Real-Time COCO Object Detection with YOLOv8
This guide walks you through building a complete webcam detection application that runs YOLOv8 on a WendyOS device. The app features a full-screen video feed with bounding box overlays and a detection log showing identified objects from the COCO dataset (80 classes including people, cars, animals, and everyday objects).
The complete sample is available in the samples repository.
What You'll Build
- A FastAPI backend that captures webcam frames and runs YOLOv8 inference
- MJPEG video streaming with detection overlays drawn by YOLOv8
- A React + Tailwind frontend with full-screen video and a detection log overlay
- A Docker container optimized for NVIDIA Jetson devices
Prerequisites
- Wendy CLI installed on your development machine
- Docker installed (see Docker Installation)
- A WendyOS device (NVIDIA Jetson Orin Nano, Jetson AGX, etc.)
- A USB webcam connected to your WendyOS device
Recommended Webcams: See our Buyers Guide for webcam recommendations including the Logitech C920 and C270.

Understanding the Architecture
This sample uses a prebuilt Ultralytics Docker image specifically optimized for Jetson devices. The ultralytics/ultralytics:latest-jetson-jetpack6 image comes with:
- YOLOv8 and the Ultralytics library pre-installed
- OpenCV with CUDA support
- PyTorch optimized for Jetson GPUs
- All necessary CUDA libraries
This means you don't need to compile OpenCV or PyTorch from source - saving significant build time.
Large Image Size: The Ultralytics Jetson image is approximately 5-9 GB in size. Initial uploads to your device can be slow depending on your network connection. See the Speeding Up Uploads section for tips.
Project Structure
yolov8/
├── Dockerfile
├── wendy.json
├── server/
│ └── app.py
└── frontend/
├── package.json
├── src/
│ ├── App.tsx
│ └── main.tsx
└── ...Clone the Sample
The easiest way to get started is to clone the samples repository:
git clone https://github.com/wendylabsinc/samples.git
cd samples/python/yolov8Understanding the Dockerfile
The Dockerfile uses a multi-stage build:
# Build frontend
FROM node:22-slim AS frontend-builder
WORKDIR /app/frontend
COPY frontend/package*.json ./
RUN npm ci
COPY frontend/ ./
RUN npm run build
# Runtime stage - Ultralytics official Jetson image
FROM ultralytics/ultralytics:latest-jetson-jetpack6
WORKDIR /app
# Only need to install web server dependencies
RUN pip3 install --no-cache-dir fastapi "uvicorn[standard]"

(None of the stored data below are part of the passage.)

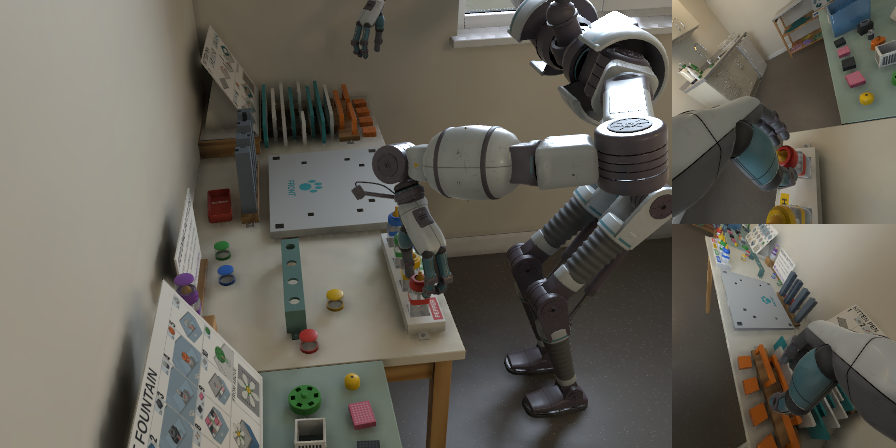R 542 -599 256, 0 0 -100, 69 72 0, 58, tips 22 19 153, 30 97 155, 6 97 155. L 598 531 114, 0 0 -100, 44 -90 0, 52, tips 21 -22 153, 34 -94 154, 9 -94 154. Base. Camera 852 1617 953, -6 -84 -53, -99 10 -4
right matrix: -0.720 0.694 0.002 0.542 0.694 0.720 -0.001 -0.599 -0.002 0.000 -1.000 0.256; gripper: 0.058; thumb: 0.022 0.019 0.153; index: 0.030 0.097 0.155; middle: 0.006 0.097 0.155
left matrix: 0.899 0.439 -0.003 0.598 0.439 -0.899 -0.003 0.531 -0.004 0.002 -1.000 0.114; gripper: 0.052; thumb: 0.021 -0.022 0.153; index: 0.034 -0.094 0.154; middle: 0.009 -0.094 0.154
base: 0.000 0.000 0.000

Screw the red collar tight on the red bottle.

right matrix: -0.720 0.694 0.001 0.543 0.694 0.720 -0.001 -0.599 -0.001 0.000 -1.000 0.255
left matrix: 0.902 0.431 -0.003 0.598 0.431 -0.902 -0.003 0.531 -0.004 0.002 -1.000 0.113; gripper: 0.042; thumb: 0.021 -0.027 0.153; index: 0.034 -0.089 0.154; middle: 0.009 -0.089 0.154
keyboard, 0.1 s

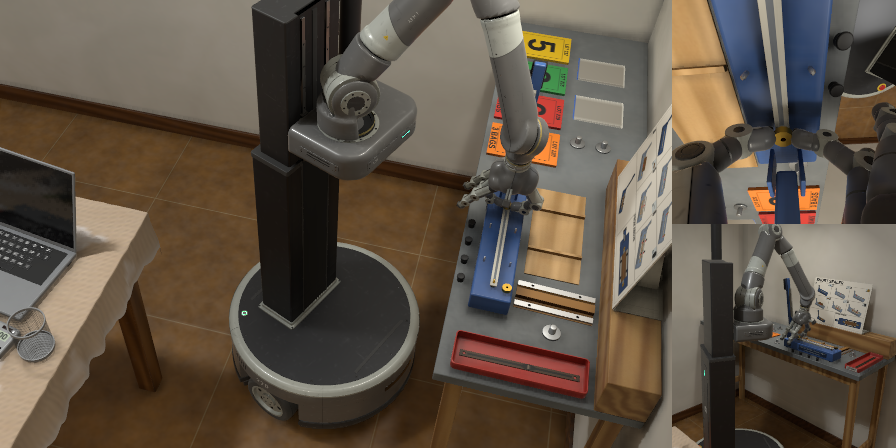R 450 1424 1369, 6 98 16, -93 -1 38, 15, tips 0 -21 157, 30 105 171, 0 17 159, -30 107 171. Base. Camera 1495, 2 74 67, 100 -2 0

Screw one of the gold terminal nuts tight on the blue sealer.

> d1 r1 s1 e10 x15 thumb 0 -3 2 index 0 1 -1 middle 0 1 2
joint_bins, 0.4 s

# Pre-download the YOLOv8 model during build (so it works offline)
RUN python3 -c "from ultralytics import YOLO; YOLO('yolov8n.pt')"
# Copy server files
COPY server/app.py ./
# Copy the built frontend
COPY --from=frontend-builder /app/frontend/dist ./frontend/dist
ENV FRONTEND_DIST=/app/frontend/dist
ENV PYTHONUNBUFFERED=1
EXPOSE 3003
CMD ["uvicorn", "app:app", "--host", "0.0.0.0", "--port", "3003"]Key points:
- The first stage builds the React frontend with Node.js
- The second stage uses the prebuilt Ultralytics Jetson image
- The YOLOv8 model (
yolov8n.pt) is downloaded during build, not at runtime - This ensures the app works even if the device has no internet access
Understanding the Backend
The FastAPI backend (server/app.py) handles webcam capture, YOLOv8 inference, MJPEG streaming, and detection logging:
from collections import deque
from datetime import datetime, timezone
from fastapi import FastAPI
from fastapi.responses import StreamingResponse
import cv2
from ultralytics import YOLO
app = FastAPI()
# Load YOLOv8 model (pre-downloaded in Docker build)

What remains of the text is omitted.